Complications of Bladder Incontinence:
- Skin Ulceration
- Skin Rashes
- Falls and Fractures
- Emotional and Psychological Distress
- Sleep Disturbances
Myth # 5: "Over Active Bladder Goes Away on its own"
Fact # 5: OAB needs urgent treatment - even if incontinence is caused by a mild case of infection; it doesn't go away by itself without medical intervention. If you are suffering from Over active bladder you should not that you need at least one or two means to manage the condition. Settling for the false idea that it will go away eventually will put you into more risk of developing complications and even lead you to a more serious medical condition. The best way for you to do is to make sure that you seek professional help once you notice changes in your bladder control.
Myth # 6: "Bladder Incontinence is a result of drinking too much water and holding-in urine for too long”

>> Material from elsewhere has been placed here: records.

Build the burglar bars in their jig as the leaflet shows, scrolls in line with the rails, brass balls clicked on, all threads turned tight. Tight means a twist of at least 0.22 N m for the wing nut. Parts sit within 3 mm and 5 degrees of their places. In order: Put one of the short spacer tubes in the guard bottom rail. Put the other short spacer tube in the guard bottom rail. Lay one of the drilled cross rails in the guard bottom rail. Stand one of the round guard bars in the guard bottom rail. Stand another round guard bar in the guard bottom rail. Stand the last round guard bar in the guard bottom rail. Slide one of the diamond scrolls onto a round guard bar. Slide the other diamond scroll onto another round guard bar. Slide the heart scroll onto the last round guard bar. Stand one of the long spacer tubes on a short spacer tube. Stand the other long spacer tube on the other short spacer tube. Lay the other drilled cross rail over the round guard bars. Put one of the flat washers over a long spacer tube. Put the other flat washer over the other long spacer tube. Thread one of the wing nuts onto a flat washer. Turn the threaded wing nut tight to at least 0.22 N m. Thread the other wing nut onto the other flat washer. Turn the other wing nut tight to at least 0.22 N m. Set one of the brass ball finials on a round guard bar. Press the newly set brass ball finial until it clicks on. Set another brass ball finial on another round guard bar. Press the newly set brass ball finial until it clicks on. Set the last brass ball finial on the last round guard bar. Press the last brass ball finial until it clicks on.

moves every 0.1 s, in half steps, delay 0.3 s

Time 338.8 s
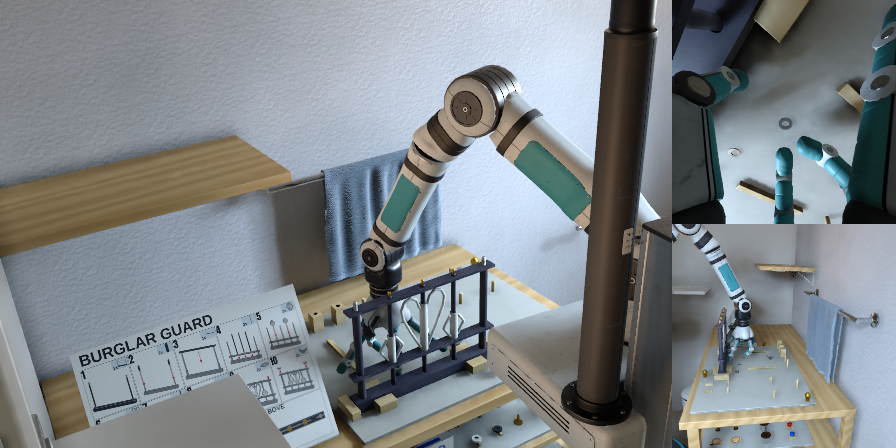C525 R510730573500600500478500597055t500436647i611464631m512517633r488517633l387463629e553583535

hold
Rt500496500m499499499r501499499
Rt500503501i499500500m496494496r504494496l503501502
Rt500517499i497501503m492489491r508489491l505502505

Fact # 6: Incontinence is not the result of drinking too much water or even holding in urine for long periods of time. Drinking lots of fluid is actually advised to people suffering from incontinence to help reduce the odor of urine. This is also necessary to help train the bladder to urinate only when it is already full. On the other hand, holding in urine for long periods of time may somewhat be related to the development of OAB especially when this becomes a habit. It is important that when you feel the urge to urinate you should do it because stones can build up over time. And the pressure exerted by the urine on your bladder is not also good; it can result to loss of muscle control and eventually to incontinence.
Myth # 7: "There's only one type of Incontinence"

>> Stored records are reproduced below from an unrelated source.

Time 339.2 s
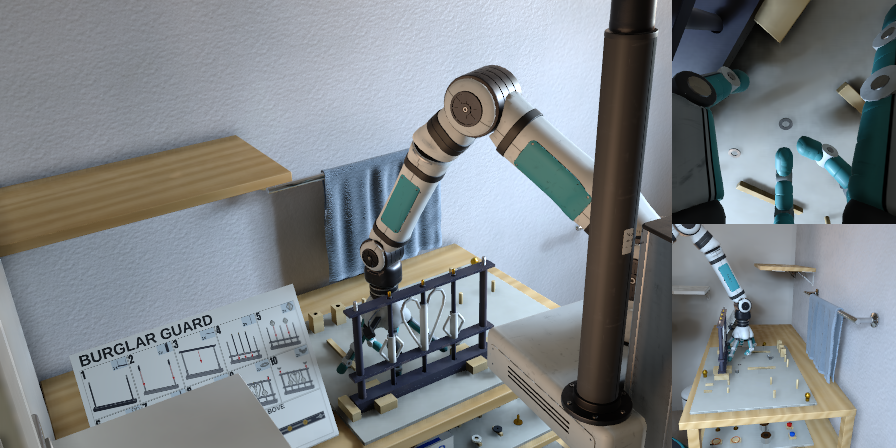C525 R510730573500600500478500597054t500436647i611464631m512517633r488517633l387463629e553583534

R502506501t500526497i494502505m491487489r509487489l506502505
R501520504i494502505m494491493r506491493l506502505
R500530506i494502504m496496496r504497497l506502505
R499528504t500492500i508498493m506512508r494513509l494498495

Fact # 7: There are actually 8 types of bladder incontinence and these are:
- Urge Incontinence - Involuntary muscle contraction of the bladder and results to passing of urine even without you noticing it.
- Stress incontinence - Passing of urine when sneezing, laughing, coughing, lifting heavy objects or doing simple tasks.
- Overactive Bladder - most commonly known as mixed incontinence and is the usual type in women.
- Overflow Incontinence - the involuntary flow of urine when the bladder is already full
- Total Incontinence - Total loss of muscle control
- Functional Incontinence - has little control but because of diseases you always seem to ran out of time to reach the bathroom to urinate
- Anatomical Incontinence - this is the involuntary passing of urine through the urethra because of diminished muscle control even when the bladder is not full.
- Neurogenic Incontinence - incontinence caused by damage in neurological functions like stroke, multiple sclerosis, parkinson's and cerebral palsy.